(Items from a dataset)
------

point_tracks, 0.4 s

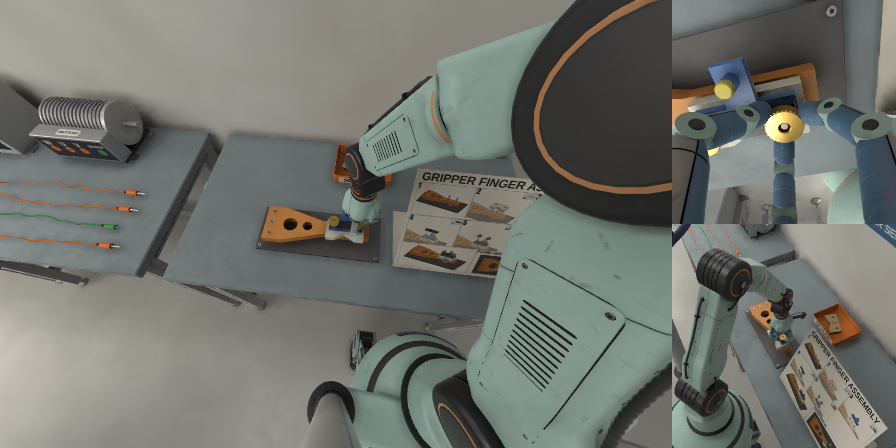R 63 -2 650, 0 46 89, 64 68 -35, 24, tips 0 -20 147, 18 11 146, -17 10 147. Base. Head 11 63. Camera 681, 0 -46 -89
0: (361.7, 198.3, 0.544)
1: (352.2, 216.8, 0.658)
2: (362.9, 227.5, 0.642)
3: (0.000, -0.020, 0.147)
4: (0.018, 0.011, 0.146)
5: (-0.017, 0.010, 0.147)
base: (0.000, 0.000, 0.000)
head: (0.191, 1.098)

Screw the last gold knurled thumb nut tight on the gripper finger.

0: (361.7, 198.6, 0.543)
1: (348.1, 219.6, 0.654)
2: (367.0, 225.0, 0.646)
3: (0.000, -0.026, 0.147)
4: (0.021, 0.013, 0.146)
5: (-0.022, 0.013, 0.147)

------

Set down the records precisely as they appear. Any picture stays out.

point_tracks, 0.4 s

R 63 -2 650, 0 46 89, 64 68 -35, 24, tips 0 -20 147, 18 11 146, -17 10 147. Base. Head 11 63. Camera 681, 0 -46 -89
0: (361.7, 198.3, 0.544)
1: (352.2, 216.8, 0.658)
2: (362.9, 227.5, 0.642)
3: (0.000, -0.020, 0.147)
4: (0.018, 0.011, 0.146)
5: (-0.017, 0.010, 0.147)
base: (0.000, 0.000, 0.000)
head: (0.191, 1.098)

Screw the last gold knurled thumb nut tight on the gripper finger.

0: (361.7, 198.6, 0.543)
1: (348.1, 219.6, 0.654)
2: (367.0, 225.0, 0.646)
3: (0.000, -0.026, 0.147)
4: (0.021, 0.013, 0.146)
5: (-0.022, 0.013, 0.147)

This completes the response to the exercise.